From God to Caesar
Negotiating authority in the current media ecosystem
Parole chiave:
Catholic Church, public religion, authority, digital platforms, agenda-buildingAbstract
This article investigates how the Catholic Church’s presence, authority, and legitimacy are negotiated within Italy’s digital public sphere. Drawing on the theoretical frameworks of public religion and digital religion, and adopting an agenda-building perspective, the study examines how social media platforms reshape both the actors involved in public debates about religion and the issues through which religious institutions gain visibility. The Italian case is particularly relevant given the Catholic Church’s longstanding influence in public life and the growing challenges to its authority in contemporary media environments. The analysis is based on a large-scale dataset of 75,959 Facebook posts published during the first six months of 2018 and 2019 - two pivotal years marked by national and European election campaigns and a renewed political instrumentalization of religious symbols. Data collected via CrowdTangle are examined through a mixed-methods approach.
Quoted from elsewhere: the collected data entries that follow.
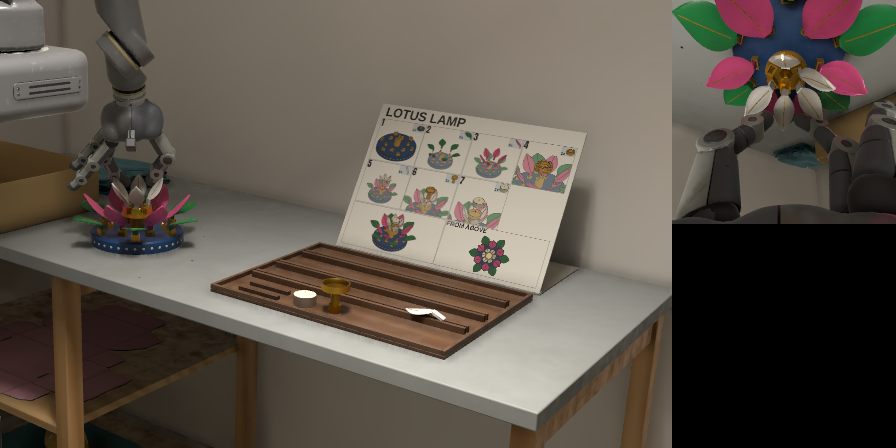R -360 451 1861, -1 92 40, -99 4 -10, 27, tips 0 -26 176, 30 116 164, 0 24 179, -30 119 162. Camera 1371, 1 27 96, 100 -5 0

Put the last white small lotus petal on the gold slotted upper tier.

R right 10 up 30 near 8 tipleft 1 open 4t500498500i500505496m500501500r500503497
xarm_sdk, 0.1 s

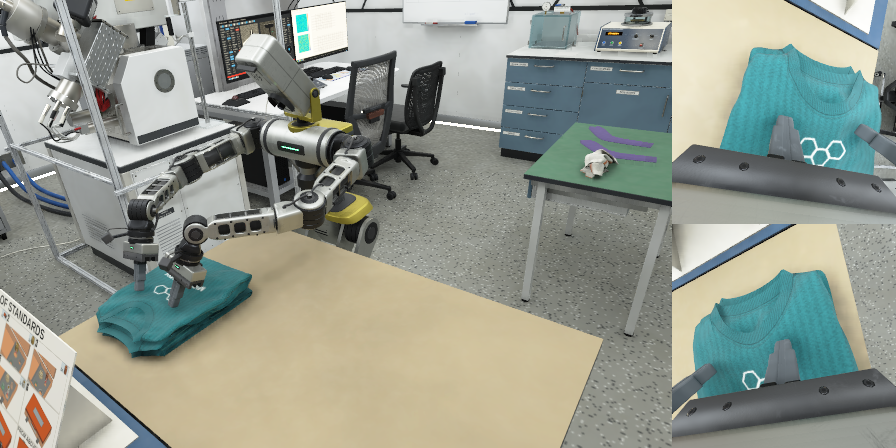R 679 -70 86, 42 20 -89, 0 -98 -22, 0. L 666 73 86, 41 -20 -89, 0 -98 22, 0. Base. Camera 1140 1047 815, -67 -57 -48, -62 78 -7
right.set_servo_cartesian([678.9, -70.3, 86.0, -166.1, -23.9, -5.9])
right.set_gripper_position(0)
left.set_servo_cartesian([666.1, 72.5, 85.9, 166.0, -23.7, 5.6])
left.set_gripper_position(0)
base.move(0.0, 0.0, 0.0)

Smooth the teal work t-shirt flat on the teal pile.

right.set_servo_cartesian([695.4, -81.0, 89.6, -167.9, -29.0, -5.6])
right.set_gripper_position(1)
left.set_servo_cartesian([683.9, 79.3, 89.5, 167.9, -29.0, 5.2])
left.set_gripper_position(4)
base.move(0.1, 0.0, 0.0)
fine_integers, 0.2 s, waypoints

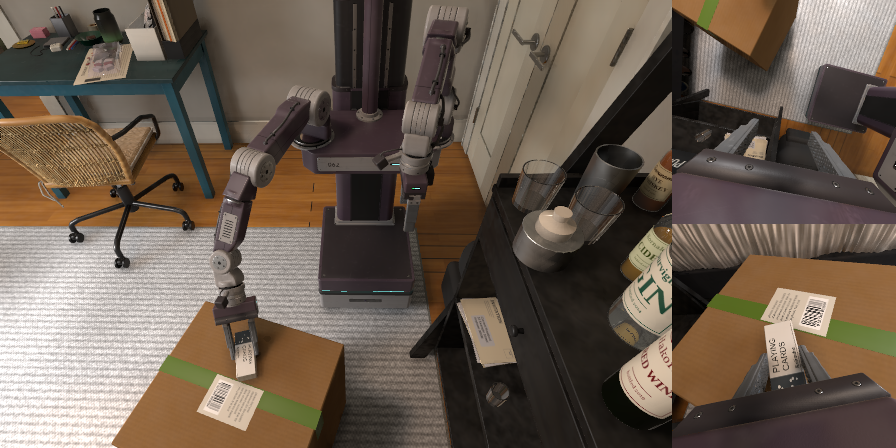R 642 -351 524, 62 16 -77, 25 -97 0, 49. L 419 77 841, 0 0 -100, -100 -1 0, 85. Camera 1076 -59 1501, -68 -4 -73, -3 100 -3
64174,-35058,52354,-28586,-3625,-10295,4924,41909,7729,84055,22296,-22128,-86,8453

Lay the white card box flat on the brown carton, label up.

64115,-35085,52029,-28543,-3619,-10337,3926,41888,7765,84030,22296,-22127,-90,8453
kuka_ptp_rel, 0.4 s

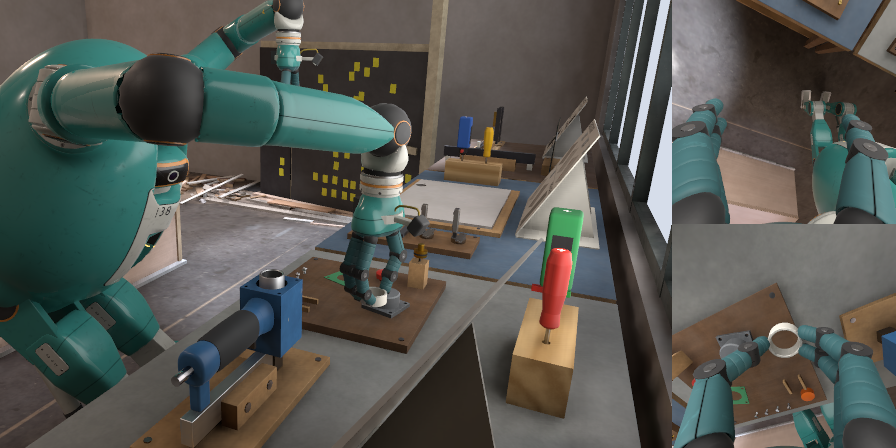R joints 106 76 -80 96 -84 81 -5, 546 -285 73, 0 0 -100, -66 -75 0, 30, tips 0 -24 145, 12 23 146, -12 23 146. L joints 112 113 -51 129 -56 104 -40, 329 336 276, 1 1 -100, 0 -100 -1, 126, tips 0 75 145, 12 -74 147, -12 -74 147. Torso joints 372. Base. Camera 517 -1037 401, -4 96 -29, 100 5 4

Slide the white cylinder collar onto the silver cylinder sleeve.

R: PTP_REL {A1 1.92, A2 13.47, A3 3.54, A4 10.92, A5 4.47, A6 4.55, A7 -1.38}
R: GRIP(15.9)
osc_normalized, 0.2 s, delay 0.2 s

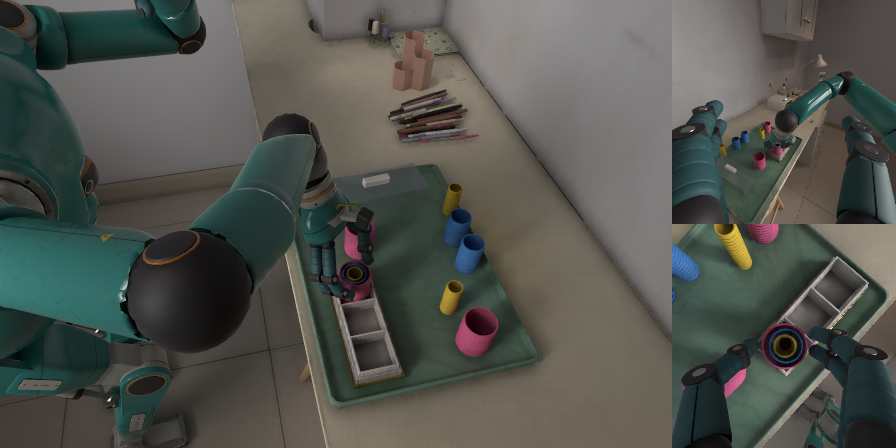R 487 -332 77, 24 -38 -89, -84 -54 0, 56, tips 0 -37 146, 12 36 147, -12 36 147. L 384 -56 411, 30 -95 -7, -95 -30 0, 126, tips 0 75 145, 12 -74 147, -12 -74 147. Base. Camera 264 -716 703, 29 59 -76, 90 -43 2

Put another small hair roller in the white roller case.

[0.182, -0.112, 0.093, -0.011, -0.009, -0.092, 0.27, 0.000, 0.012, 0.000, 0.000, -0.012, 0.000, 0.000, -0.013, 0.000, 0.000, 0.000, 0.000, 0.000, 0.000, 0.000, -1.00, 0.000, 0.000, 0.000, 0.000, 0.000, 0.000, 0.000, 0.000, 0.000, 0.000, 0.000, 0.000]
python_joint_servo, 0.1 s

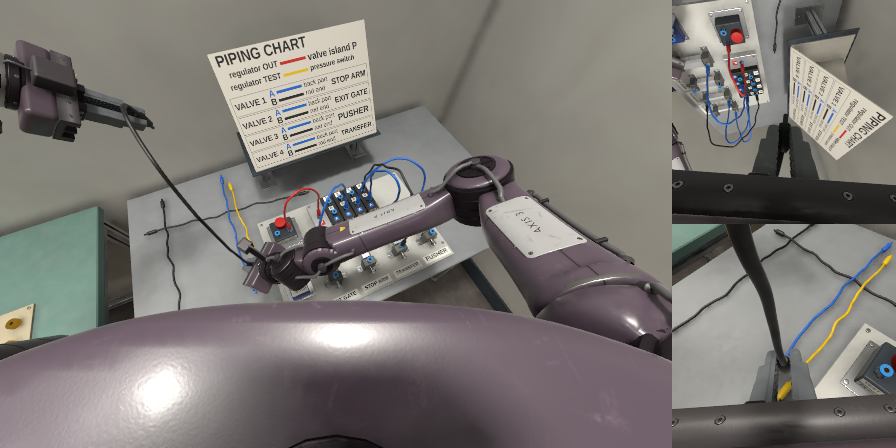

Findings show that social media platforms foster a marked expansion and diversification of actors engaging with the Catholic Church. Alongside institutional voices at the national level, local parishes, clergy, religious orders, associations, citizens, media outlets, political actors, and even disinformation sources all contribute to shaping the Catholic Church’s public visibility. This plurality of voices fragments institutional authority and undermines the possibility of a unified communicative narrative. At the same time, the Catholic Church’s online presence extends beyond traditional political or moral controversies to include a wide range of strictly religious content - such as prayers, liturgical life, and ecclesial news - that had previously received little attention in legacy media. To conceptualize these dynamics, the article proposes and empirically tests a typology of the Catholic Church’s presence in public debate based on two dimensions: the type of actor and the type of issue. The resulting four categories capture the hybrid and contested nature of religion’s visibility in contemporary digital media ecosystems.